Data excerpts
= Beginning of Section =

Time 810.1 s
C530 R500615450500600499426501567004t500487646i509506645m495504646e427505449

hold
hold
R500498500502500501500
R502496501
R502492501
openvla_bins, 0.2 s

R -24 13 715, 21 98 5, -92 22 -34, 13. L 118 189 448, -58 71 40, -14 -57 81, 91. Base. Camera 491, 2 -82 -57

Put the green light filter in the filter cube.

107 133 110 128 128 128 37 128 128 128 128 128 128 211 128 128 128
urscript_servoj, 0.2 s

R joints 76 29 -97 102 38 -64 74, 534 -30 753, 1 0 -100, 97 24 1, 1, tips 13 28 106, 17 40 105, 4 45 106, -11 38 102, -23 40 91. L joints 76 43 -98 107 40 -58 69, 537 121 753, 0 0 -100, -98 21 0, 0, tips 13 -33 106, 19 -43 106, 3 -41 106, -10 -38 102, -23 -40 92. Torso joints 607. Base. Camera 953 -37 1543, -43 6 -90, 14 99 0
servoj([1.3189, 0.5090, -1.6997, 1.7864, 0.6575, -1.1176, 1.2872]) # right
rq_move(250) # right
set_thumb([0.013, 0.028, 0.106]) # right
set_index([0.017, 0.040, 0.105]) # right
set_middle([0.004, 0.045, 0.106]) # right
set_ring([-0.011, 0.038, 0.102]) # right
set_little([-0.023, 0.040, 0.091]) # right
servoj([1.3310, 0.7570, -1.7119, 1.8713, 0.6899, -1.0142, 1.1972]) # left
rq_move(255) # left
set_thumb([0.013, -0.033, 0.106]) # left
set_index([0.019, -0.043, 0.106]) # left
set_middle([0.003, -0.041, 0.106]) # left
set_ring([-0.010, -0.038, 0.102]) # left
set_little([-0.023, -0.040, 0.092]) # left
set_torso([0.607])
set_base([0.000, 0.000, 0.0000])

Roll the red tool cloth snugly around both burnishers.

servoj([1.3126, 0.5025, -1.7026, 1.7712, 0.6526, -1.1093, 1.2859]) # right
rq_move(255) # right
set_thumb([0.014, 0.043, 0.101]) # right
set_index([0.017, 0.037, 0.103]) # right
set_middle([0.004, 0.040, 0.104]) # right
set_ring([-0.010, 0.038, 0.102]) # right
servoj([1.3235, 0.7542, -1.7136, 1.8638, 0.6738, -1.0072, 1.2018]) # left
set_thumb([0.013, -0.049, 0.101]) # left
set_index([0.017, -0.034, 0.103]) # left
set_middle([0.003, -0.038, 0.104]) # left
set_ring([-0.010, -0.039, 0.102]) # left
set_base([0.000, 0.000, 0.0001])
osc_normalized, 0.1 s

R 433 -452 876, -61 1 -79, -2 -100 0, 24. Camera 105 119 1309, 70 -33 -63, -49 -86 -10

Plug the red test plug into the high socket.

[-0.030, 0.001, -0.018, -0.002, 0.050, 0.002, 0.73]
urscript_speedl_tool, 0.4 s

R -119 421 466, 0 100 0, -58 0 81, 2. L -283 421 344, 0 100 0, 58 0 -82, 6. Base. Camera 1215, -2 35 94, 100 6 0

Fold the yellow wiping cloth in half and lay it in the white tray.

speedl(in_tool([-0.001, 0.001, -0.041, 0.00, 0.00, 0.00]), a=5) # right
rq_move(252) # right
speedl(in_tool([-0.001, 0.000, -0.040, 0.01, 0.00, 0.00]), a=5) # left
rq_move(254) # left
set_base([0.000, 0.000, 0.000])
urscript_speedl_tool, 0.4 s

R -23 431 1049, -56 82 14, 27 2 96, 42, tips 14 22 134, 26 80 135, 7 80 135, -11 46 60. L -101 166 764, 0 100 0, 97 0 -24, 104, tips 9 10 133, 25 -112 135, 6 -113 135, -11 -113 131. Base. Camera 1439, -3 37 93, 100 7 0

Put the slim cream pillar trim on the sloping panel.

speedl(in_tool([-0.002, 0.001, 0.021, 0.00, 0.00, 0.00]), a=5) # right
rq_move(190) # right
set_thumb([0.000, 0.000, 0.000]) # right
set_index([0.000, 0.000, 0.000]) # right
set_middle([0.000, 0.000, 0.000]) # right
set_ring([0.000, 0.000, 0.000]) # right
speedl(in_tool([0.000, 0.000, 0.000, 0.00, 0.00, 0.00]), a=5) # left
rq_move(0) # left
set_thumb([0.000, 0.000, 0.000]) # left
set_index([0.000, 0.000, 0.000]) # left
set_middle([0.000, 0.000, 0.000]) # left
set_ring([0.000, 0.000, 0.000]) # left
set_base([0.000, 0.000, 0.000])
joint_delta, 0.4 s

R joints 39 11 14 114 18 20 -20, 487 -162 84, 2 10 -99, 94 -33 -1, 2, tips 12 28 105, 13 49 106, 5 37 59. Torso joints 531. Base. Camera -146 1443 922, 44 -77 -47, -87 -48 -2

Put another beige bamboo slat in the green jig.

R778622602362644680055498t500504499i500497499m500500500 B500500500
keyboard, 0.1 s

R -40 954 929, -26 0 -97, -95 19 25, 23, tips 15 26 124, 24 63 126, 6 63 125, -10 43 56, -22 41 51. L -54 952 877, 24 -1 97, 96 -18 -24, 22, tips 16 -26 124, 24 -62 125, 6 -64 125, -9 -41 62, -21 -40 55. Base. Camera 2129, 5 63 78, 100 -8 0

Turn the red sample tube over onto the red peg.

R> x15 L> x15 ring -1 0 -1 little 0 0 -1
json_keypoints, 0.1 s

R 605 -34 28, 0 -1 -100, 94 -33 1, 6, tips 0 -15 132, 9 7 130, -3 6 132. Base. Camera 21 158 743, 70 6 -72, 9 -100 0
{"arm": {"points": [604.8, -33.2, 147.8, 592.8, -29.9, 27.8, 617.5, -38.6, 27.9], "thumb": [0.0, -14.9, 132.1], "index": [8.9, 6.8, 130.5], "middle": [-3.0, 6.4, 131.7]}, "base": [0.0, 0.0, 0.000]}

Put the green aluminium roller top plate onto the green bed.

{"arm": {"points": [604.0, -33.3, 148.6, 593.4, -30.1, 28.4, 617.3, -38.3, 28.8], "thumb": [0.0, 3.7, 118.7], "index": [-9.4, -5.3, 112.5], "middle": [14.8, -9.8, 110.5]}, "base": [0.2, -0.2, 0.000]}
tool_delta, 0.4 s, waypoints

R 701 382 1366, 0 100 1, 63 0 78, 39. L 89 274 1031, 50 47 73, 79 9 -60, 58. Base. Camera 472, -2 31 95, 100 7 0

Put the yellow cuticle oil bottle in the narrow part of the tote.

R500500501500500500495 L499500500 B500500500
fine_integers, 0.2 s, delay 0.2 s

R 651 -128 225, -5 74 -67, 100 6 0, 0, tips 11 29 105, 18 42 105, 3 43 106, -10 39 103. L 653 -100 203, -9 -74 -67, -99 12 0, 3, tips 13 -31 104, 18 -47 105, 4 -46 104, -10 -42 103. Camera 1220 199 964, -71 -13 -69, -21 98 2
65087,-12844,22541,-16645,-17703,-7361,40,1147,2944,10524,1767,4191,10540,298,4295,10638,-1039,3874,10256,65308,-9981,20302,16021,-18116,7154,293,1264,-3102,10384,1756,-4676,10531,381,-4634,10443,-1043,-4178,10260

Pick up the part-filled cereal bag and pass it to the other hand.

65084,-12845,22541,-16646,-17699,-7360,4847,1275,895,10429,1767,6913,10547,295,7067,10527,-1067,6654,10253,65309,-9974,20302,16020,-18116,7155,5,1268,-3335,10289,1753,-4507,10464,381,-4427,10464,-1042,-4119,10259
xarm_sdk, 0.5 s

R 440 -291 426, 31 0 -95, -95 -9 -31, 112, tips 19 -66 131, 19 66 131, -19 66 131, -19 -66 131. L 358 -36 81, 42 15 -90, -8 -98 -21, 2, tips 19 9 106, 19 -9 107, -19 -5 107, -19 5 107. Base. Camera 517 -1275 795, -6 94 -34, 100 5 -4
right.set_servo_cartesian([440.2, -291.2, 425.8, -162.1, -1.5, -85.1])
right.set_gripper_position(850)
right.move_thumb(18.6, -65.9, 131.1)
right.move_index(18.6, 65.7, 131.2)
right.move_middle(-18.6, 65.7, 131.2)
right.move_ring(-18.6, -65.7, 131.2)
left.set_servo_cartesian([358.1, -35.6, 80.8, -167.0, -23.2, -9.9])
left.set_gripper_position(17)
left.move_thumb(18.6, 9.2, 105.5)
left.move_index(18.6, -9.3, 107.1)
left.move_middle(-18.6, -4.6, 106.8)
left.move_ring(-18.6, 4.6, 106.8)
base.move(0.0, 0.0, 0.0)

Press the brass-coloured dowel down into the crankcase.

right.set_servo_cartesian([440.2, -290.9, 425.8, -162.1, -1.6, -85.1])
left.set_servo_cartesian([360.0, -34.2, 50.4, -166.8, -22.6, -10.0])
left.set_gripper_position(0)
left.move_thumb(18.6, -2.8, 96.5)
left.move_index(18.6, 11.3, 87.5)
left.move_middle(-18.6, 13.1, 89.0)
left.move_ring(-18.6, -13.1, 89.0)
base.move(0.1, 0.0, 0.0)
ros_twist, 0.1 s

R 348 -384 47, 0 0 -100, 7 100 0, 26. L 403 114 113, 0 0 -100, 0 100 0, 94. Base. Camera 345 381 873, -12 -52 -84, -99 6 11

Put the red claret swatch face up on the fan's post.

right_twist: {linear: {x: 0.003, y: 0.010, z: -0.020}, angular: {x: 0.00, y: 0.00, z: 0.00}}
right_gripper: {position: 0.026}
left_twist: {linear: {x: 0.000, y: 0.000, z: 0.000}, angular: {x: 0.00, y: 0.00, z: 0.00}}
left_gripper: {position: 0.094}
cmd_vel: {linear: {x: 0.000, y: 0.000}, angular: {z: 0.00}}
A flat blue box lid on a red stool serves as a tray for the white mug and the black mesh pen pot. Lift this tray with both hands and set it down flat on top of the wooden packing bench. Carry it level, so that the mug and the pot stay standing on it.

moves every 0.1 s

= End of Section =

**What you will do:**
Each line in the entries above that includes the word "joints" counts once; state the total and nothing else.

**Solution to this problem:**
2